ActiveMQ provides a feature called Virtual Topics that solves this exact problem by convention. You publish messages to a predictably named topic and then you can create any number of queues that will all get a copy of that message.

The image above shows the convention:

  • Publish to /topic/VirtualTopic.metrics
  • Create consumers for /queue/Consumer.Graphite.VirtualTopic.metrics

Create as many of the consumer queues as you want, changing Graphite for some unique name and each of the resulting queues will behave like a normal queue with all the load balancing, storage and other queue like behaviors but all the queues will get a copy of all the data.

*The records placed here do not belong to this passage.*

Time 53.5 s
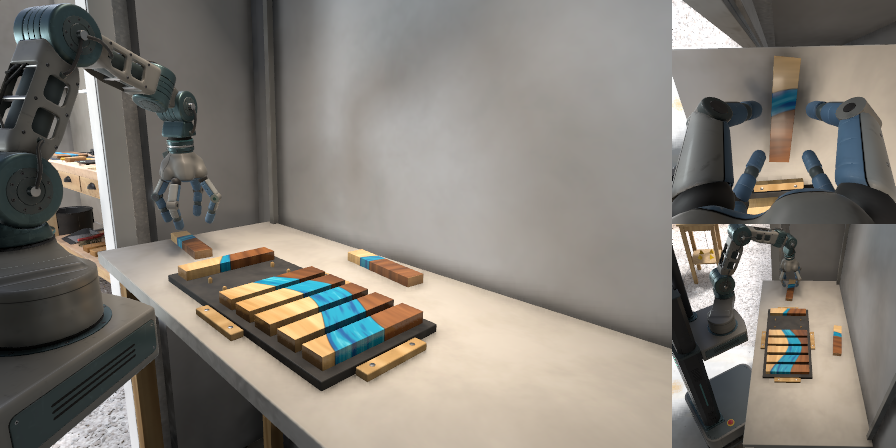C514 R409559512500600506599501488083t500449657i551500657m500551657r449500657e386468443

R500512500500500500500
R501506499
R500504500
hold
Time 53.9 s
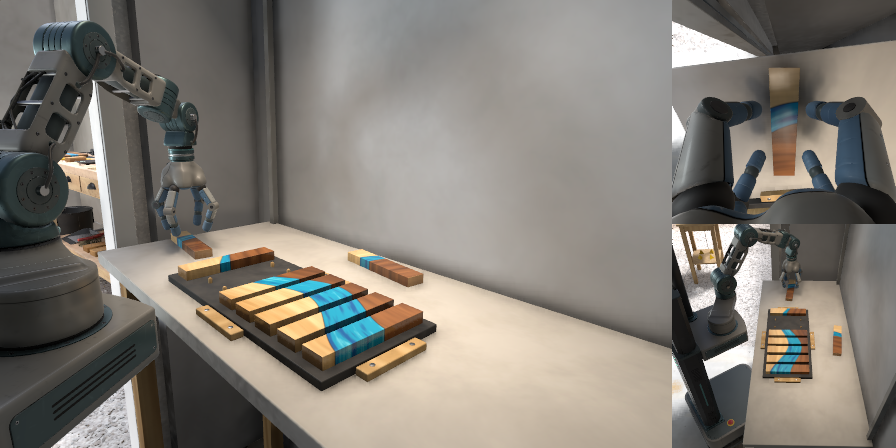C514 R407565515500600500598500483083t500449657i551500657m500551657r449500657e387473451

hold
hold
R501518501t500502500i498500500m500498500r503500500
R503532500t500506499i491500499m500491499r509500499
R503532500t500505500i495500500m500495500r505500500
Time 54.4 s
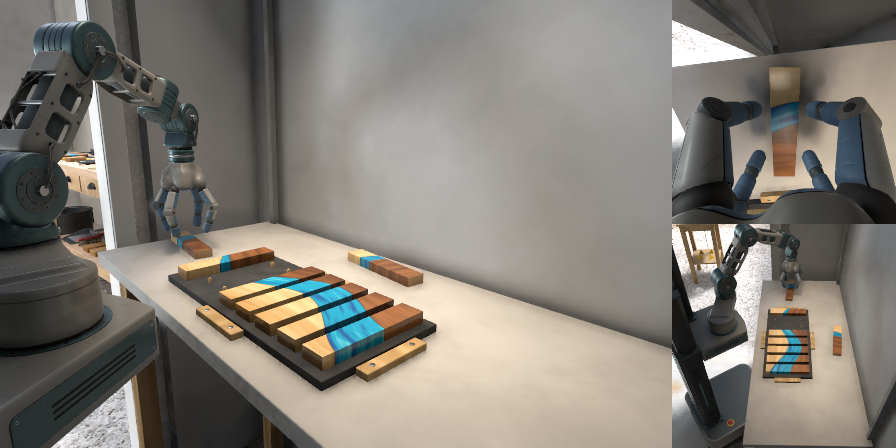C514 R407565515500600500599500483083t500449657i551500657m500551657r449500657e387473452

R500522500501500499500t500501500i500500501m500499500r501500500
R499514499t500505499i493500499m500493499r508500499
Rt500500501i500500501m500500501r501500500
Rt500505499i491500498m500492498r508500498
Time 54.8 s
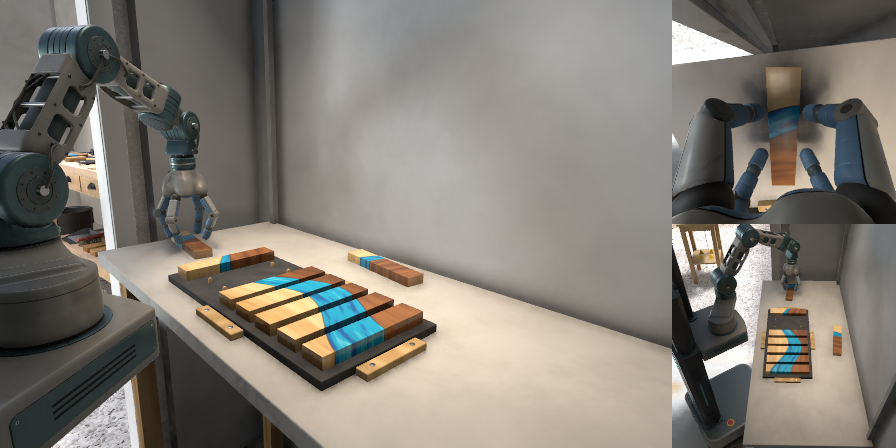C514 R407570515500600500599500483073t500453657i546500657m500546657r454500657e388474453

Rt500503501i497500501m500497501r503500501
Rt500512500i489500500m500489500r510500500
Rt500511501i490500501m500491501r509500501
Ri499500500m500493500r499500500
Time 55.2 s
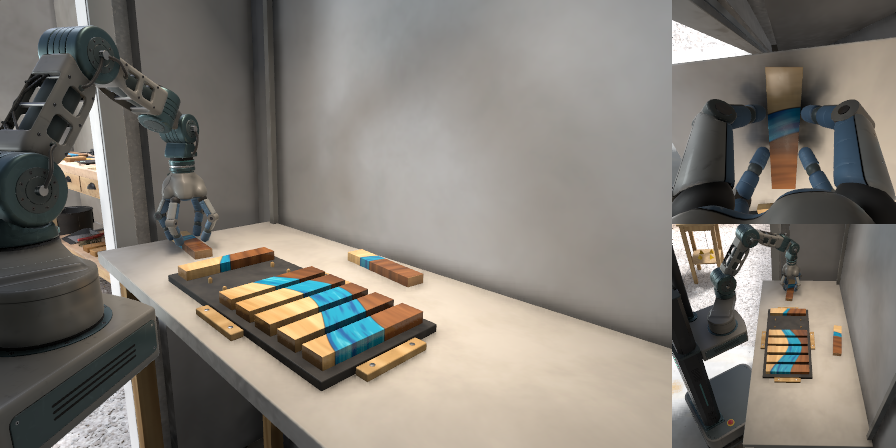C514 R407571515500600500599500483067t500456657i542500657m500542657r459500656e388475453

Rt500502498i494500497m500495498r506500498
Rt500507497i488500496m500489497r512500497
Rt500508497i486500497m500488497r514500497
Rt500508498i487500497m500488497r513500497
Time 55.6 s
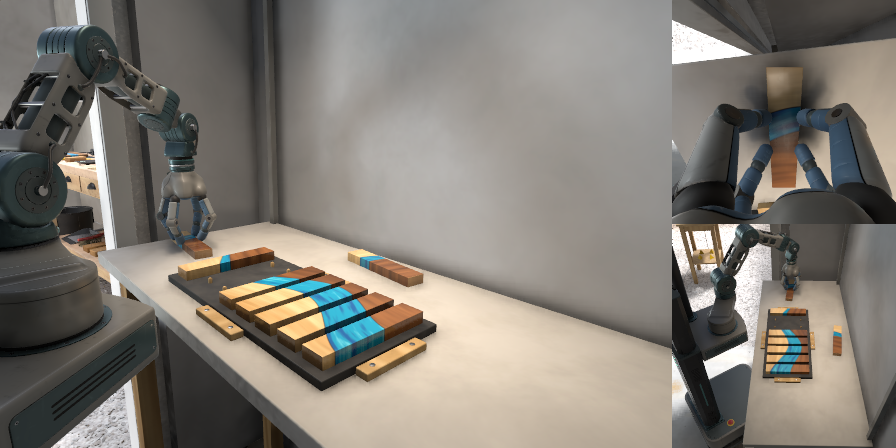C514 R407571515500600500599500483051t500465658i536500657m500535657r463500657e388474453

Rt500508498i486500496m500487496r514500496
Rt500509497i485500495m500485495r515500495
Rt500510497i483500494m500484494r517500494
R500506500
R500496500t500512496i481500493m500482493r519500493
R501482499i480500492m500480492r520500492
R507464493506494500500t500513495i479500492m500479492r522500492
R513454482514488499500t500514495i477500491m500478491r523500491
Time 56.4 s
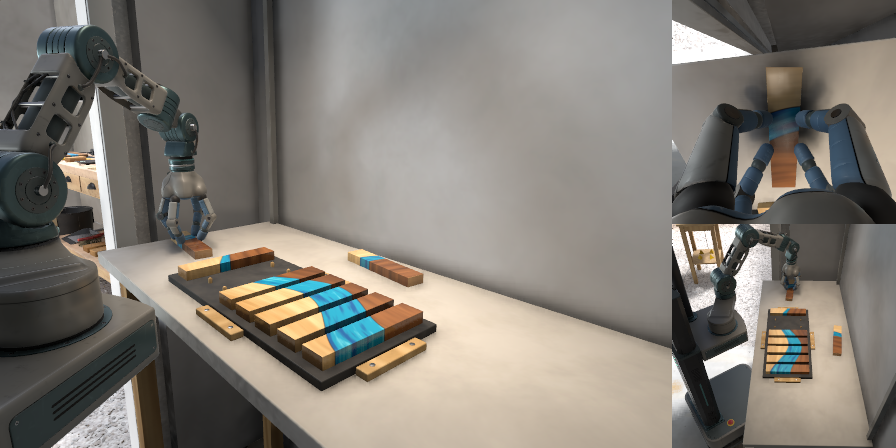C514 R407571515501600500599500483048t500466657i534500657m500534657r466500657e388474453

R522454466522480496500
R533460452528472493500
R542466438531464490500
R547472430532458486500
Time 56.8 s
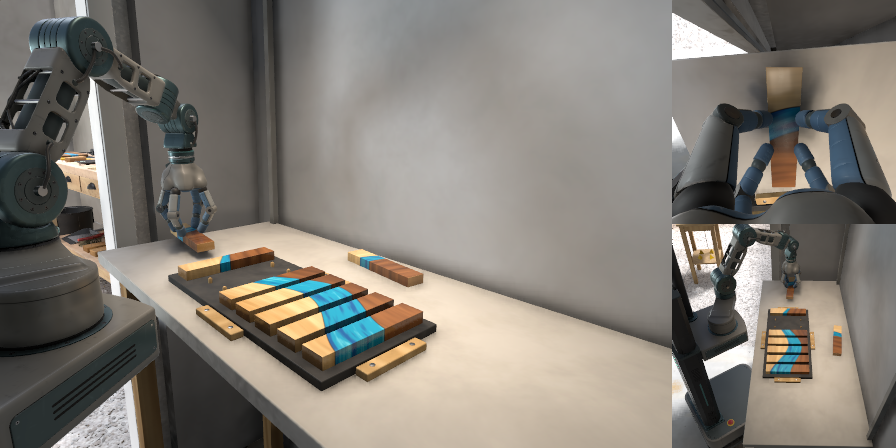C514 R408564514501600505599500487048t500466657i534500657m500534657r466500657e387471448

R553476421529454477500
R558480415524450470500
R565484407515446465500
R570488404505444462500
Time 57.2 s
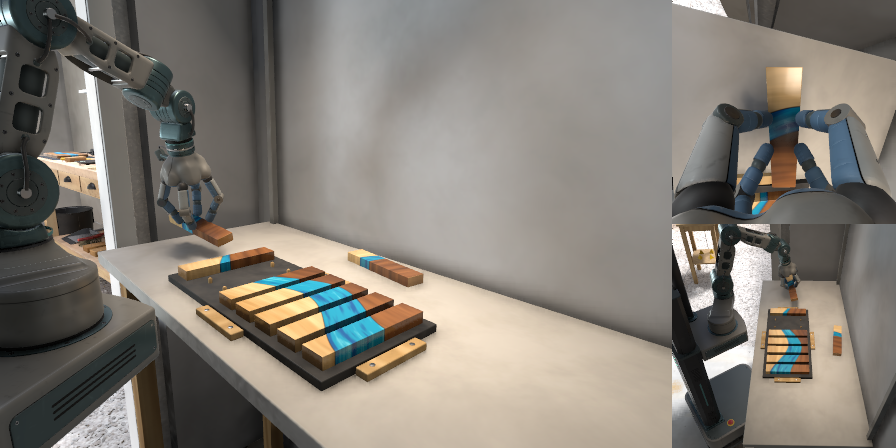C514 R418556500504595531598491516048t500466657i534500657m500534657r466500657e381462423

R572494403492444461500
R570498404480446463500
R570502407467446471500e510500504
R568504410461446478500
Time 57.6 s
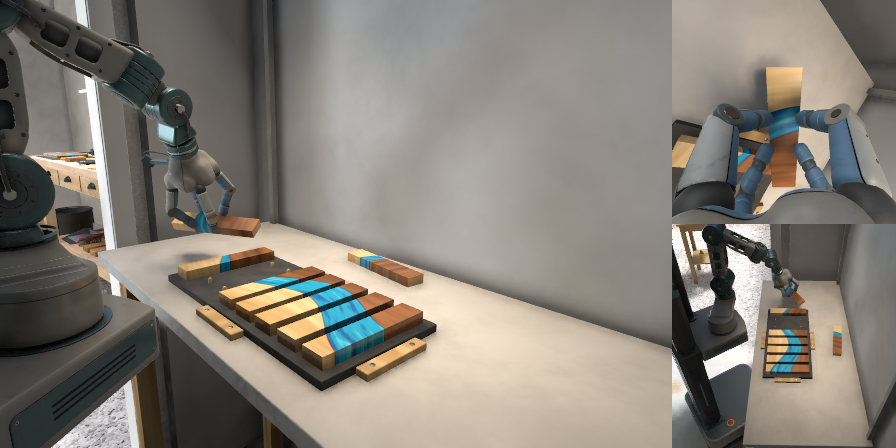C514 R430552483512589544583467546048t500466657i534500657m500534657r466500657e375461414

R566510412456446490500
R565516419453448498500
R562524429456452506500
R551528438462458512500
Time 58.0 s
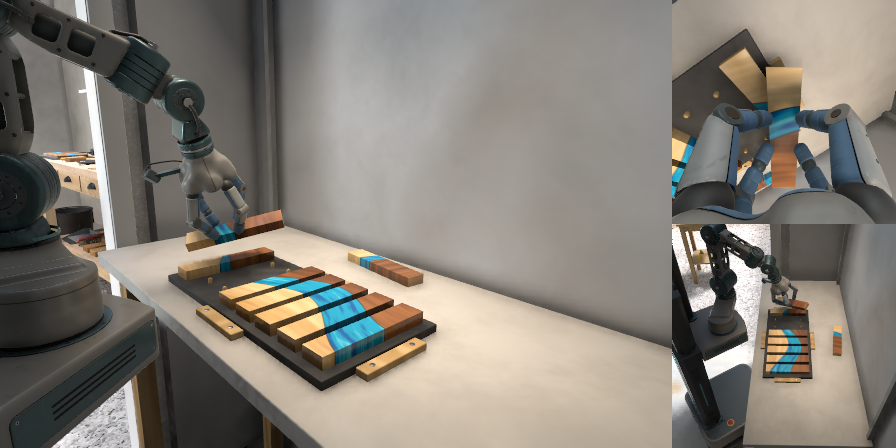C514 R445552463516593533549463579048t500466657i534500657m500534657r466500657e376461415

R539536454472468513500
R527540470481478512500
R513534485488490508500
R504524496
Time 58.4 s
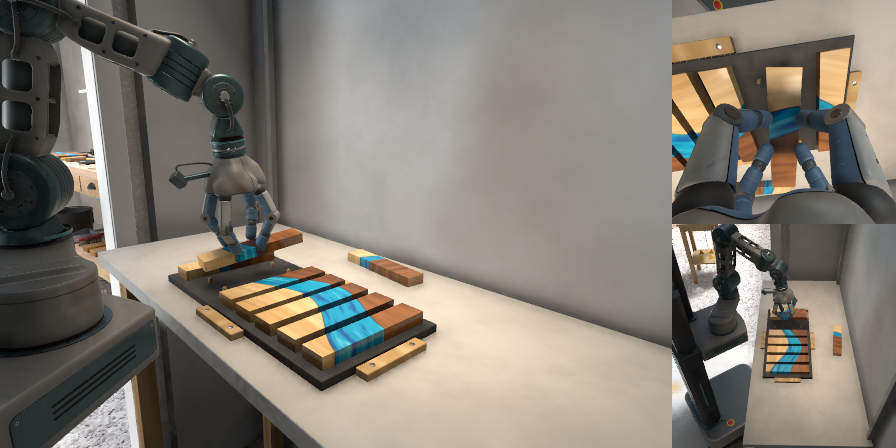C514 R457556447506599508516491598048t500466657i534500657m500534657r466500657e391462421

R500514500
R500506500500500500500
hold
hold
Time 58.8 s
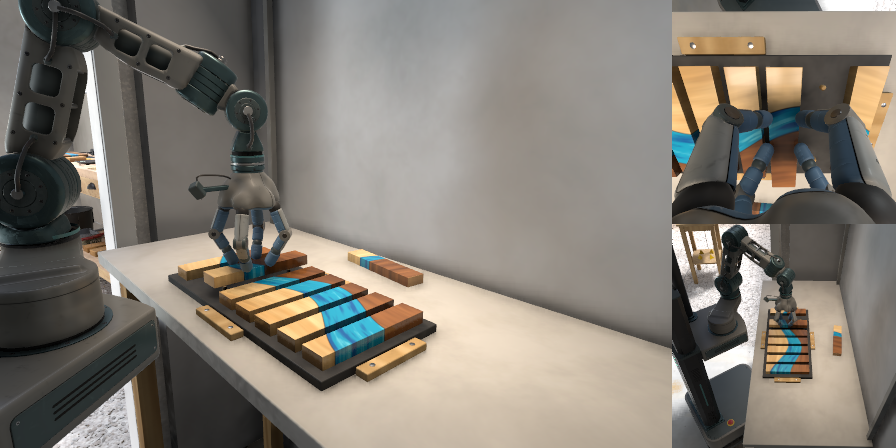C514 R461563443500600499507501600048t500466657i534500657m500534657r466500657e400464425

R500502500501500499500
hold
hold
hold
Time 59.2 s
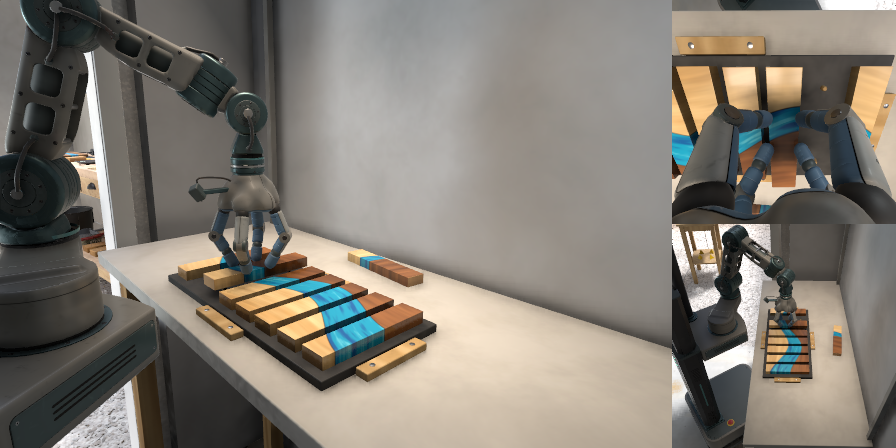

You can customize the name pattern of these queues by changing the ActiveMQ configuration files. I really like this approach to solving the problem vs approaches found in other brokers since this is all done by convention and you do not need to change your code to set up a bunch of internal structures that describes the routing topology. I consider routing topology that is living in code of the consumers to be a form of hard coding. Using this approach all I need to do is make sure the names of the destinations to publish to and consume from is configurable strings.

Our Graphite consumer would not need to change other than the name of the queue it should read and ditto for the producer.

If we find that we simply could not change the code for the consumers/producer or if it just was not a configurable setting you can still achieve this behavior by using something called a Composite Destinations in ActiveMQ that could describe this behavior purely in the config file with any arbitrarily named queues and topics.

Selective Consumers
Imagine we wish to give each one of our thousands of servers a unique destination on the middleware so that we can send machines a command directly. You could simple create queues like /queue/nodes.web1.example.com and keep creating queues per server.

The problem with this approach is that internally to ActiveMQ each queue is a thread. So you’d be creating thousands of threads – not ideal.

As we saw before in Part 3 messages can have headers – there we used the reply-to header. Below you’ll find some code that sets an arbitrary header:

stomp.publish("/queue/nodes", "service restart httpd", {"fqdn" => "web1.example.com"})

We are publishing a message with the text service restart httpd to a queue and we are setting a fqdn header.

Now if every server in our estate subscribed to this one queue with the knowledge you have at this point of Queues this would have the effect of sending this restart request to some random one of our servers, not ideal!

The JMS specification allow for something called selectors to be used while subscribing to a destination:

stomp.subscribe("/queue/nodes", {"selector" => "fqdn = 'web1.example.com'"})

The selector header sets the logic to apply to every message which will help decide if you get the message on your subscription or not. The selector language is defined using SQL 92 language and you can generally apply logic to any header in the message.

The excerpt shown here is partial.